En mi opinión, esas personas se refieren a Dios de tales modos, precisamente, porque no creen en Él. Y, desde luego, porque no le aman. En esto juega, también, la inclinación del hombre al mal, tras el pecado original y el llamado por San Pablo “misterio de iniquidad” (2 Tesalonicenses 2, 7); en conjunción, por supuesto, con la estupidez humana, extendida, cada vez más, como una plaga hedionda. No en vano afirma la Escritura que “el número de los necios es infinito” (Eclesiastés 1, 15). Y lo peor es que muchos ni se dan cuenta de esta tristísima situación.
Existen otros pecados contra el Segundo Mandamiento, como, por ejemplo, el perjurio. Un pecado también muy grave, al que parece que tampoco se le da, apenas, importancia. Al menos, en España. Craso error. En todo caso, en el Catecismo de la Iglesia Católica se encuentran muy bien explicados los pecados contra dicho Santo Mandamiento. Hoy he querido poner de manifiesto los que percibo como más extendidos, aunque les animo a consultar el Catecismo, sobre este y otros temas.

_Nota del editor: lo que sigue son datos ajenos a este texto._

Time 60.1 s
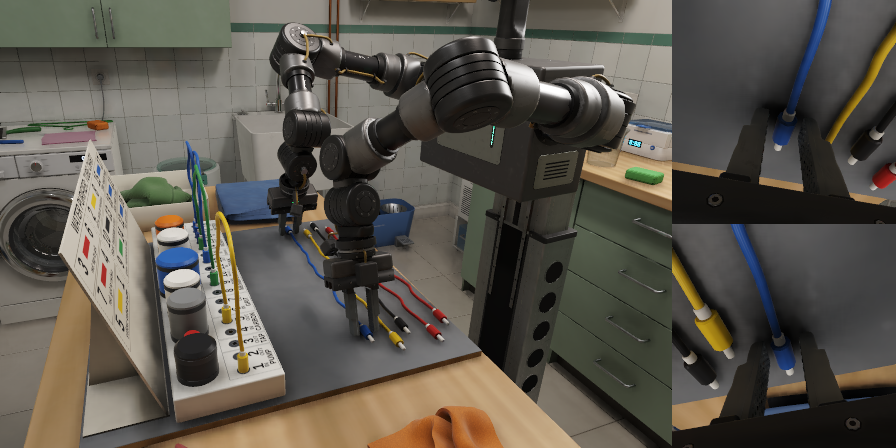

Queridos lectores, procuremos siempre, siempre, referirnos a Dios, a Jesucristo, a la Sagrada Eucaristía, a la Virgen Santa María, a los Santos y a la Iglesia con todo el amor, respeto y veneración que podamos. No quitemos importancia a lo que sí la tiene. Evitemos toda expresión, no ya solo blasfema, sino mínimamente irreverente o vanal respecto a Dios y sus asuntos. Toda prudencia, en este terreno, es poca. Estamos hablando de cosas muy, muy grandes y santas. Sobre todo, no olvidemos que coger un mal hábito es, con frecuencia, fácil; pero quitárselo ya no lo es tanto… Recordemos que, como dice la Sagrada Biblia, “el temor de Dios es el principio de la sabiduría” (Proverbios 9:10). Y la Sabiduría es otro de los siete dones del Espíritu Santo, que nos permite gozar de las cosas de Dios. Si queremos amar de verdad a Dios y disfrutar de su intimidad, empecemos por ejercitar un Santo Temor hacia Él y, sobre todo, seamos muy humildes. La humildad nos ayudará a referirnos siempre a Dios con el amor, respeto y veneración debidos y, también, a dar a Su Santo Nombre la gloria que merece y que, con toda justicia, le debemos. Así sea.
PD. No crean, queridos lectores, que se me han pasado por alto otras formas de blasfemia repugnantes, que, de vez en cuando y cada vez con más frecuencia, se producen de forma pública y notoria, con notable malicia y para horror de todo buen católico que merezca llamarse así. Las abordaremos en el próximo post.